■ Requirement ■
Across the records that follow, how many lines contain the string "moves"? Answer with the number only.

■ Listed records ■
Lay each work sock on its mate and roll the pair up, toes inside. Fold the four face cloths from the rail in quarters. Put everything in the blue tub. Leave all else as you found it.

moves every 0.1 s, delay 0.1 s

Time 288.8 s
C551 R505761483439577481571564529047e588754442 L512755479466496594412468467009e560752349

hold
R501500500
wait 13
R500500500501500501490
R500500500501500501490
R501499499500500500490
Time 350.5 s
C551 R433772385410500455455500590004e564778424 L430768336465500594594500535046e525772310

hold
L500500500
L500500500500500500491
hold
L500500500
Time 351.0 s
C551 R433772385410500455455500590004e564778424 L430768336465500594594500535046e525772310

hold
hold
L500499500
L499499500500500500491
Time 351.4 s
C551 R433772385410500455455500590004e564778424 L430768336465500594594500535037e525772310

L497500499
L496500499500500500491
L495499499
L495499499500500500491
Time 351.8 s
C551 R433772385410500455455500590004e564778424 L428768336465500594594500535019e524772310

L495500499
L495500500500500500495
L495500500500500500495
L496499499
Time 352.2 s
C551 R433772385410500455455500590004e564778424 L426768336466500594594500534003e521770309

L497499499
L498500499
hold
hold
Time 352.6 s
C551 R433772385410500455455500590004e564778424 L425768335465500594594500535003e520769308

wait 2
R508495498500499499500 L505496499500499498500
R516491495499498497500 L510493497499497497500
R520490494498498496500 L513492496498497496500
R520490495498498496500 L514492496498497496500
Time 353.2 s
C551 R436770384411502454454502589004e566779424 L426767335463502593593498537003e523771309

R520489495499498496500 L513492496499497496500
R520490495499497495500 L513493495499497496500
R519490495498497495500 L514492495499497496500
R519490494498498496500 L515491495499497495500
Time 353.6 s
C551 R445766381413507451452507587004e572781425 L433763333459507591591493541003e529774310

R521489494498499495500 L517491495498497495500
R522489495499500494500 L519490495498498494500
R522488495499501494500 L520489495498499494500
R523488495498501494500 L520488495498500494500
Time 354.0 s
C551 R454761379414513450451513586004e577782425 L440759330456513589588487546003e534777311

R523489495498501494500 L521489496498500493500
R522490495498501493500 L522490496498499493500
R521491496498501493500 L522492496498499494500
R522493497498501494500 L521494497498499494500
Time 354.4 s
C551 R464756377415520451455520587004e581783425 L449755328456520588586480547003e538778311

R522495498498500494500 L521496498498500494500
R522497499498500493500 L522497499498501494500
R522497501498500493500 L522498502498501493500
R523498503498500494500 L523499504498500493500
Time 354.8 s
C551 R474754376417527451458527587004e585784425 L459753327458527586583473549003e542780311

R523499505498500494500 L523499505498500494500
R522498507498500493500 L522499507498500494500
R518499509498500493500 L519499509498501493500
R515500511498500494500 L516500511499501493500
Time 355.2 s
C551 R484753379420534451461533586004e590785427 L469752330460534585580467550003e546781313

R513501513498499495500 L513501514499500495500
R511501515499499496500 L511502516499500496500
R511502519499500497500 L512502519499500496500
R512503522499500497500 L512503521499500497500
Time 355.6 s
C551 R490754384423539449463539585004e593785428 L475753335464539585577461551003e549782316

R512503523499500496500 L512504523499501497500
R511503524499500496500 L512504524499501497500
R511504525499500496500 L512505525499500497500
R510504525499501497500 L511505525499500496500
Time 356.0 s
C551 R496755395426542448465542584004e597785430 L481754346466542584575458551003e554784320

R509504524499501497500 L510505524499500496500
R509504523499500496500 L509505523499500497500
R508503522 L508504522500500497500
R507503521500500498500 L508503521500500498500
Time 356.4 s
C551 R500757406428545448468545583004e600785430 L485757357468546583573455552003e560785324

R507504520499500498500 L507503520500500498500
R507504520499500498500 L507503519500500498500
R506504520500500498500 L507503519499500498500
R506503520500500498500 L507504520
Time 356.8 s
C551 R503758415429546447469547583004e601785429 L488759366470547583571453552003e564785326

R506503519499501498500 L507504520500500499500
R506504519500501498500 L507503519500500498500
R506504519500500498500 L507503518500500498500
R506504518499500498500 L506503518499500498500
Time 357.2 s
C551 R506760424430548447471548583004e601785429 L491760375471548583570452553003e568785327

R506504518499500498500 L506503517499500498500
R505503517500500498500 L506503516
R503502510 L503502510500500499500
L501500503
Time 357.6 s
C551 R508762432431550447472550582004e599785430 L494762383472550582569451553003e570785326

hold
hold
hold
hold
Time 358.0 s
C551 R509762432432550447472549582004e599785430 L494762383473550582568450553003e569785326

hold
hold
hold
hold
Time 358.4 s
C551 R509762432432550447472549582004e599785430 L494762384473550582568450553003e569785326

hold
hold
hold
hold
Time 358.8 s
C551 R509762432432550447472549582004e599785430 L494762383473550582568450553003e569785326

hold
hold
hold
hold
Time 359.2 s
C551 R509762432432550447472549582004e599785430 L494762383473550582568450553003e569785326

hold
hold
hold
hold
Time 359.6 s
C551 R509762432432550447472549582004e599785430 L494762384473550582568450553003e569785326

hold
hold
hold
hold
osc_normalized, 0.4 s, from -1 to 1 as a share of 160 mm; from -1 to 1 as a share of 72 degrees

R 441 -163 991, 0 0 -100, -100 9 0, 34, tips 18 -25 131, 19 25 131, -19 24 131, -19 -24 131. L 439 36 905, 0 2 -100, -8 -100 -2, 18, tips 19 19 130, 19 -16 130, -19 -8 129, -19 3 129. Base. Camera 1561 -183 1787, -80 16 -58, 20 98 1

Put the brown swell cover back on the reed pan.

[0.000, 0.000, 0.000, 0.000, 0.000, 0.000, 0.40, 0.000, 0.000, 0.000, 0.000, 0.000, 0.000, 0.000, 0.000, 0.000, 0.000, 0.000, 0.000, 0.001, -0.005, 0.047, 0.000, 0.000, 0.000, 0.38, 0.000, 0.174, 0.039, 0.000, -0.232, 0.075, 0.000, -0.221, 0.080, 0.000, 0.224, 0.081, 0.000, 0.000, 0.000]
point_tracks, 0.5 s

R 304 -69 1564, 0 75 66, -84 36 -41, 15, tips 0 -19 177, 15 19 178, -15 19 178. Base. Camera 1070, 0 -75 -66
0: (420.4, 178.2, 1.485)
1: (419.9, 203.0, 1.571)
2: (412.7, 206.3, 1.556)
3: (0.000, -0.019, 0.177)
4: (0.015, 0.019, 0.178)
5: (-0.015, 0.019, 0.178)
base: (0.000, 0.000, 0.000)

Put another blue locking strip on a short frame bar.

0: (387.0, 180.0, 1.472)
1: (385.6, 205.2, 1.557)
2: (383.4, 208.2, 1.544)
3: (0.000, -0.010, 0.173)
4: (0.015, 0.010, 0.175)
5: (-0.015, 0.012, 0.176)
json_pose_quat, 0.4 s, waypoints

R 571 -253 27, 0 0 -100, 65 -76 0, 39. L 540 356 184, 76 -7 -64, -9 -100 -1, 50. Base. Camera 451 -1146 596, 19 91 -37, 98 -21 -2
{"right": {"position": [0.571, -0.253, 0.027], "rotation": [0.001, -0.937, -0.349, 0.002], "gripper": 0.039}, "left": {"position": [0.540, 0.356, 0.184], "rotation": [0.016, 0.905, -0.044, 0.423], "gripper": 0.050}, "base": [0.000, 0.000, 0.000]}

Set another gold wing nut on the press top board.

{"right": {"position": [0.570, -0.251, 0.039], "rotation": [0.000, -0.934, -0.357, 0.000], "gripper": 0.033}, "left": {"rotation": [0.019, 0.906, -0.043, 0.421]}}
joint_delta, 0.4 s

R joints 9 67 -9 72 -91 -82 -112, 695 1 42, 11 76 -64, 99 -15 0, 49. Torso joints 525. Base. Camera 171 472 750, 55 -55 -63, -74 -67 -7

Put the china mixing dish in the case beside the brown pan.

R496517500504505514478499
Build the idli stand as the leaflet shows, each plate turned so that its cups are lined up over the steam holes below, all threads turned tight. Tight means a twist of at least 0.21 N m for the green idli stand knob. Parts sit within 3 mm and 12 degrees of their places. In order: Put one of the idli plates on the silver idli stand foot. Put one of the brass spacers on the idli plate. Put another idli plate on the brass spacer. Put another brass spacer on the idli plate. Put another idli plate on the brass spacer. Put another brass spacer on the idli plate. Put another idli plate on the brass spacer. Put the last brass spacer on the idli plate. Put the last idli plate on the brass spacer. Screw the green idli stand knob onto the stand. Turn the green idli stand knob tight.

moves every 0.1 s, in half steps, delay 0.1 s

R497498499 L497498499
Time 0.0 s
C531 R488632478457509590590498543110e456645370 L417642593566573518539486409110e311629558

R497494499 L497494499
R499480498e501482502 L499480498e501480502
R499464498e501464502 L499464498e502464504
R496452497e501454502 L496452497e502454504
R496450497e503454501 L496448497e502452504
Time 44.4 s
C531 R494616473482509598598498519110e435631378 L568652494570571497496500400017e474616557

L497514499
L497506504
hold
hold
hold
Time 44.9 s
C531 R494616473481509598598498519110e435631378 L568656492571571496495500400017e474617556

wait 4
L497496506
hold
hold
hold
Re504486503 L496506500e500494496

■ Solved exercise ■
2